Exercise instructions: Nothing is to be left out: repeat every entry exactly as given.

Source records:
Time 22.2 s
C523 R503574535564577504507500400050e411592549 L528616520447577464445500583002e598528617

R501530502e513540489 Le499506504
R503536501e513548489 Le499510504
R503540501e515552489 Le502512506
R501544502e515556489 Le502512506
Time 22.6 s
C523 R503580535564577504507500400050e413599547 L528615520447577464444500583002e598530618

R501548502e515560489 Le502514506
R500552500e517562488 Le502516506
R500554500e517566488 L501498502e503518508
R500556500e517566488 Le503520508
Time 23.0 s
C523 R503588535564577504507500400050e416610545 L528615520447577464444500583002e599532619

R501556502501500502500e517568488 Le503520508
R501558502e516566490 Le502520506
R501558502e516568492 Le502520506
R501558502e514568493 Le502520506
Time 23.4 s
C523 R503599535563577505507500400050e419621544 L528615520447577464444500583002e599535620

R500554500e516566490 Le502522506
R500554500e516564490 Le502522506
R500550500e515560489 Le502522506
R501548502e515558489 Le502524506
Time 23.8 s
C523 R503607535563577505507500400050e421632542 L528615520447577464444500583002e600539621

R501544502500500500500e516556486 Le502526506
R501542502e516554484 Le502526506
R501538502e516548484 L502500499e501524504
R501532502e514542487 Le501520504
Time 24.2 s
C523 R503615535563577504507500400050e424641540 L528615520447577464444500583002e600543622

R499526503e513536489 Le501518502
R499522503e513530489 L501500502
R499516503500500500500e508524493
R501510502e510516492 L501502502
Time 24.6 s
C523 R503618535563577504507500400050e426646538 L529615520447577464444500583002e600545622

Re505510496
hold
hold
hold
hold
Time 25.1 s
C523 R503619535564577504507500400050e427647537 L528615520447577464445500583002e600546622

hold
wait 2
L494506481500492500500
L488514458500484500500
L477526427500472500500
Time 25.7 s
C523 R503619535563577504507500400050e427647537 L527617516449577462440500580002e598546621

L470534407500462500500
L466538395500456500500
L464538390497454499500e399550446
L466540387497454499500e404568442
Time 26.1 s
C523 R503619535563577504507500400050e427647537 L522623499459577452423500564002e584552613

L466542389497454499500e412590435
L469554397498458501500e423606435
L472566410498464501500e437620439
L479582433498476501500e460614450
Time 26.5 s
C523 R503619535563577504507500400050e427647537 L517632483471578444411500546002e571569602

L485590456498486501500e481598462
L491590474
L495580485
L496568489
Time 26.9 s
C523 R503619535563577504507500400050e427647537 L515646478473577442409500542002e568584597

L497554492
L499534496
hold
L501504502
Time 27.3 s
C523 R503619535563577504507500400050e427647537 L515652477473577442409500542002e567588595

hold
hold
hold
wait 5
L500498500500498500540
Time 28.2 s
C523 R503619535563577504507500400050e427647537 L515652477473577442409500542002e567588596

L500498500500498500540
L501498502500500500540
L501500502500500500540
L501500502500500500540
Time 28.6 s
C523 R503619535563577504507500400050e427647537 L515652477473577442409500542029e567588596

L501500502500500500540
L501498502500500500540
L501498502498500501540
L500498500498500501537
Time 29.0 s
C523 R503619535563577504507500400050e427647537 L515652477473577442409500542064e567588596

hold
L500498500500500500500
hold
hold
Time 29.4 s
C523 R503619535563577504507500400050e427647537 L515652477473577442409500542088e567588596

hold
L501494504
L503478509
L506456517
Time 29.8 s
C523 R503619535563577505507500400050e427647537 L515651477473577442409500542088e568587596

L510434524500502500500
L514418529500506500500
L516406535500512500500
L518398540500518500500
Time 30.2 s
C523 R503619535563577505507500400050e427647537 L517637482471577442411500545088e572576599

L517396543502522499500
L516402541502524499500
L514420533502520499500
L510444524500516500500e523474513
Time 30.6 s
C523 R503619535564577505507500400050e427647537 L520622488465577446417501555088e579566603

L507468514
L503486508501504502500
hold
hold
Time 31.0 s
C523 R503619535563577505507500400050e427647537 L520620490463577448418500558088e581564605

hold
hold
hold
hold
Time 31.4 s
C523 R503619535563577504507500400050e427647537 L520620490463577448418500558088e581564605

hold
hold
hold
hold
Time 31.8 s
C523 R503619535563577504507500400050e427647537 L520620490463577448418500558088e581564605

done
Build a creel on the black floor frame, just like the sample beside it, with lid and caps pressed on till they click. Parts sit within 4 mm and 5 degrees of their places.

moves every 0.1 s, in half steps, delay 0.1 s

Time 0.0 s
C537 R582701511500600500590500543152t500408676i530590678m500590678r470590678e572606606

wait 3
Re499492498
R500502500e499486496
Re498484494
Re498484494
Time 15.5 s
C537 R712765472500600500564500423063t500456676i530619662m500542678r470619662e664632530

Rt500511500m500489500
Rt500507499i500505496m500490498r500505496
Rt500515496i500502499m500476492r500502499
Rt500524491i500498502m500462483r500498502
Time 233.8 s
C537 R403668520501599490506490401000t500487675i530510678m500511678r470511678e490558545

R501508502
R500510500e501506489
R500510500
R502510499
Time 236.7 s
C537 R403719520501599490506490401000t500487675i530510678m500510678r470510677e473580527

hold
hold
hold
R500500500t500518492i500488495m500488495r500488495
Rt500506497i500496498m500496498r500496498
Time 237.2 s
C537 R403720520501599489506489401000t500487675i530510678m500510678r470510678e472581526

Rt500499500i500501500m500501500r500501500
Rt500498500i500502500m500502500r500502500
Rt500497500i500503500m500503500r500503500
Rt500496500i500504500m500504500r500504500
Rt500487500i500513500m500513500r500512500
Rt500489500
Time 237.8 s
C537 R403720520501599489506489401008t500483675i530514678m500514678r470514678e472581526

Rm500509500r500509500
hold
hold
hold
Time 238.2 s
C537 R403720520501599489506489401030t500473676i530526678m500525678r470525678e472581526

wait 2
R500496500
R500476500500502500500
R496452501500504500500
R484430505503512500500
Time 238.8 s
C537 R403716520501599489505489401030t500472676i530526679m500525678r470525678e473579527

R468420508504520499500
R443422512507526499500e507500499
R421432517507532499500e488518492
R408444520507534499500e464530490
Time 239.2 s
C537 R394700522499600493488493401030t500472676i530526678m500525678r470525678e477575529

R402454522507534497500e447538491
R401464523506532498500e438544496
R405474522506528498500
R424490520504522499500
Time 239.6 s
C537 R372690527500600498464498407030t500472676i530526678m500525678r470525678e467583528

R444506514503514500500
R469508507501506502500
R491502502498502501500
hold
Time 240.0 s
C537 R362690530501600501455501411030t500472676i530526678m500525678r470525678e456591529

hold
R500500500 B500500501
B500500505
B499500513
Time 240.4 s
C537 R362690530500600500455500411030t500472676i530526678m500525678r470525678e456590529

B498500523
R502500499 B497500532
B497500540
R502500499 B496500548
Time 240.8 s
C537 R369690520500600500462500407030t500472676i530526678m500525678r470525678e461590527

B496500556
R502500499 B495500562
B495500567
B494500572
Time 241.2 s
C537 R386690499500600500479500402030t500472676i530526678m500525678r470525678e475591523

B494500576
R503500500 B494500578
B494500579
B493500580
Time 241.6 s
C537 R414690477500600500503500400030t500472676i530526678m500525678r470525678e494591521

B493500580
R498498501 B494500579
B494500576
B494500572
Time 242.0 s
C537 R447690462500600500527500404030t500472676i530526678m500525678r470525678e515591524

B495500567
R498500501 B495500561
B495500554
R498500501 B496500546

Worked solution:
Time 22.2 s
C523 R503574535564577504507500400050e411592549 L528616520447577464445500583002e598528617

R501530502e513540489 Le499506504
R503536501e513548489 Le499510504
R503540501e515552489 Le502512506
R501544502e515556489 Le502512506
Time 22.6 s
C523 R503580535564577504507500400050e413599547 L528615520447577464444500583002e598530618

R501548502e515560489 Le502514506
R500552500e517562488 Le502516506
R500554500e517566488 L501498502e503518508
R500556500e517566488 Le503520508
Time 23.0 s
C523 R503588535564577504507500400050e416610545 L528615520447577464444500583002e599532619

R501556502501500502500e517568488 Le503520508
R501558502e516566490 Le502520506
R501558502e516568492 Le502520506
R501558502e514568493 Le502520506
Time 23.4 s
C523 R503599535563577505507500400050e419621544 L528615520447577464444500583002e599535620

R500554500e516566490 Le502522506
R500554500e516564490 Le502522506
R500550500e515560489 Le502522506
R501548502e515558489 Le502524506
Time 23.8 s
C523 R503607535563577505507500400050e421632542 L528615520447577464444500583002e600539621

R501544502500500500500e516556486 Le502526506
R501542502e516554484 Le502526506
R501538502e516548484 L502500499e501524504
R501532502e514542487 Le501520504
Time 24.2 s
C523 R503615535563577504507500400050e424641540 L528615520447577464444500583002e600543622

R499526503e513536489 Le501518502
R499522503e513530489 L501500502
R499516503500500500500e508524493
R501510502e510516492 L501502502
Time 24.6 s
C523 R503618535563577504507500400050e426646538 L529615520447577464444500583002e600545622

Re505510496
hold
hold
hold
hold
Time 25.1 s
C523 R503619535564577504507500400050e427647537 L528615520447577464445500583002e600546622

hold
wait 2
L494506481500492500500
L488514458500484500500
L477526427500472500500
Time 25.7 s
C523 R503619535563577504507500400050e427647537 L527617516449577462440500580002e598546621

L470534407500462500500
L466538395500456500500
L464538390497454499500e399550446
L466540387497454499500e404568442
Time 26.1 s
C523 R503619535563577504507500400050e427647537 L522623499459577452423500564002e584552613

L466542389497454499500e412590435
L469554397498458501500e423606435
L472566410498464501500e437620439
L479582433498476501500e460614450
Time 26.5 s
C523 R503619535563577504507500400050e427647537 L517632483471578444411500546002e571569602

L485590456498486501500e481598462
L491590474
L495580485
L496568489
Time 26.9 s
C523 R503619535563577504507500400050e427647537 L515646478473577442409500542002e568584597

L497554492
L499534496
hold
L501504502
Time 27.3 s
C523 R503619535563577504507500400050e427647537 L515652477473577442409500542002e567588595

hold
hold
hold
wait 5
L500498500500498500540
Time 28.2 s
C523 R503619535563577504507500400050e427647537 L515652477473577442409500542002e567588596

L500498500500498500540
L501498502500500500540
L501500502500500500540
L501500502500500500540
Time 28.6 s
C523 R503619535563577504507500400050e427647537 L515652477473577442409500542029e567588596

L501500502500500500540
L501498502500500500540
L501498502498500501540
L500498500498500501537
Time 29.0 s
C523 R503619535563577504507500400050e427647537 L515652477473577442409500542064e567588596

hold
L500498500500500500500
hold
hold
Time 29.4 s
C523 R503619535563577504507500400050e427647537 L515652477473577442409500542088e567588596

hold
L501494504
L503478509
L506456517
Time 29.8 s
C523 R503619535563577505507500400050e427647537 L515651477473577442409500542088e568587596

L510434524500502500500
L514418529500506500500
L516406535500512500500
L518398540500518500500
Time 30.2 s
C523 R503619535563577505507500400050e427647537 L517637482471577442411500545088e572576599

L517396543502522499500
L516402541502524499500
L514420533502520499500
L510444524500516500500e523474513
Time 30.6 s
C523 R503619535564577505507500400050e427647537 L520622488465577446417501555088e579566603

L507468514
L503486508501504502500
hold
hold
Time 31.0 s
C523 R503619535563577505507500400050e427647537 L520620490463577448418500558088e581564605

hold
hold
hold
hold
Time 31.4 s
C523 R503619535563577504507500400050e427647537 L520620490463577448418500558088e581564605

hold
hold
hold
hold
Time 31.8 s
C523 R503619535563577504507500400050e427647537 L520620490463577448418500558088e581564605

done
Build a creel on the black floor frame, just like the sample beside it, with lid and caps pressed on till they click. Parts sit within 4 mm and 5 degrees of their places.

moves every 0.1 s, in half steps, delay 0.1 s

Time 0.0 s
C537 R582701511500600500590500543152t500408676i530590678m500590678r470590678e572606606

wait 3
Re499492498
R500502500e499486496
Re498484494
Re498484494
Time 15.5 s
C537 R712765472500600500564500423063t500456676i530619662m500542678r470619662e664632530

Rt500511500m500489500
Rt500507499i500505496m500490498r500505496
Rt500515496i500502499m500476492r500502499
Rt500524491i500498502m500462483r500498502
Time 233.8 s
C537 R403668520501599490506490401000t500487675i530510678m500511678r470511678e490558545

R501508502
R500510500e501506489
R500510500
R502510499
Time 236.7 s
C537 R403719520501599490506490401000t500487675i530510678m500510678r470510677e473580527

hold
hold
hold
R500500500t500518492i500488495m500488495r500488495
Rt500506497i500496498m500496498r500496498
Time 237.2 s
C537 R403720520501599489506489401000t500487675i530510678m500510678r470510678e472581526

Rt500499500i500501500m500501500r500501500
Rt500498500i500502500m500502500r500502500
Rt500497500i500503500m500503500r500503500
Rt500496500i500504500m500504500r500504500
Rt500487500i500513500m500513500r500512500
Rt500489500
Time 237.8 s
C537 R403720520501599489506489401008t500483675i530514678m500514678r470514678e472581526

Rm500509500r500509500
hold
hold
hold
Time 238.2 s
C537 R403720520501599489506489401030t500473676i530526678m500525678r470525678e472581526

wait 2
R500496500
R500476500500502500500
R496452501500504500500
R484430505503512500500
Time 238.8 s
C537 R403716520501599489505489401030t500472676i530526679m500525678r470525678e473579527

R468420508504520499500
R443422512507526499500e507500499
R421432517507532499500e488518492
R408444520507534499500e464530490
Time 239.2 s
C537 R394700522499600493488493401030t500472676i530526678m500525678r470525678e477575529

R402454522507534497500e447538491
R401464523506532498500e438544496
R405474522506528498500
R424490520504522499500
Time 239.6 s
C537 R372690527500600498464498407030t500472676i530526678m500525678r470525678e467583528

R444506514503514500500
R469508507501506502500
R491502502498502501500
hold
Time 240.0 s
C537 R362690530501600501455501411030t500472676i530526678m500525678r470525678e456591529

hold
R500500500 B500500501
B500500505
B499500513
Time 240.4 s
C537 R362690530500600500455500411030t500472676i530526678m500525678r470525678e456590529

B498500523
R502500499 B497500532
B497500540
R502500499 B496500548
Time 240.8 s
C537 R369690520500600500462500407030t500472676i530526678m500525678r470525678e461590527

B496500556
R502500499 B495500562
B495500567
B494500572
Time 241.2 s
C537 R386690499500600500479500402030t500472676i530526678m500525678r470525678e475591523

B494500576
R503500500 B494500578
B494500579
B493500580
Time 241.6 s
C537 R414690477500600500503500400030t500472676i530526678m500525678r470525678e494591521

B493500580
R498498501 B494500579
B494500576
B494500572
Time 242.0 s
C537 R447690462500600500527500404030t500472676i530526678m500525678r470525678e515591524

B495500567
R498500501 B495500561
B495500554
R498500501 B496500546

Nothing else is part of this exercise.